In 1916, F.W. Georgeson became the paper's editor. He had been a part owner for several years prior and also had severed as president of the Humboldt County Bank and mayor of Eureka. In April 1931, Georgeson sold the paper to Clarence L. Day for $200,000. The Georgeson family had published the paper for the past four decades. In 1934, an unknown assailantfire two bullets through the a window at the paper's office in an attempt to kill managing editor Donald O'Kane. In 1935, Day died of a sudden heart attack and ownership of the paper was passed to his widow.

=== Times-Standard ===
On May 1, 1941, Donald O'Kane, who owned the Humboldt Standard, and John H. Crothers, who owned the Humboldt Times, merged their businesses together as a means to reduce cost. Both papers shared a printing plant but kept separate newsrooms and editorial policies. Crothers sold out to O'Kane in September 1946.

In April 1966, O'Kane sold the Times and Standard to Brush-Moore Newspapers. The papers were later merged and the name was changed to The Times-Standard on June 1, 1967. A month later the company was bought for $72 million by Thomson Newspapers. At the time it was believed to have been the biggest newspaper sale in U.S. history and the Justice Department filed an anti-trust lawsuit to stop the sale but later dropped it.

According to an older version of the newspaper's "about us" section of its web page, moving day came on December 7, 1968. Staff writer Andrew Genzoli later recalled, "There hadn't been so much excitement in the newsroom since Pearl Harbor".

Thomson owned the Times-Standard until 1996 when it was bought by MediaNews Group, who sold it to Digital First Media in June 2016. Digital First Media is owned by Alden Global Capital.

From 2003 to 2008, the Times-Standard was the subject of vigorous competition through the establishment of another daily newspaper, The Eureka Reporter. But, Humboldt County and other areas of the North Coast (reached by local papers), though quite large in geographical terms, is a small population area to feature two daily newspapers. As a result, in late 2008 (after a brief period of reduced publication), The Eureka Reporter announced that it would cease operations.

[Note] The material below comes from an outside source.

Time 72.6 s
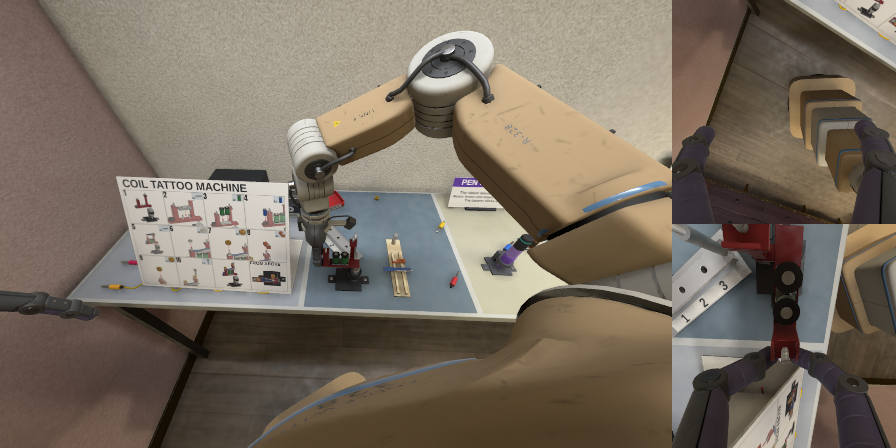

In 2012, The Times-Standard ceased printing a Monday edition, publishing Monday news exclusively online. In 2020, the newspaper decommissioned its in-house Eureka printing press and began delivering copies to Humboldt County from Chico, California.

==Awards==
- The Times-Standard received the Newspaper Association of America's Award of Excellence in the 2008 Media Innovation Awards competition.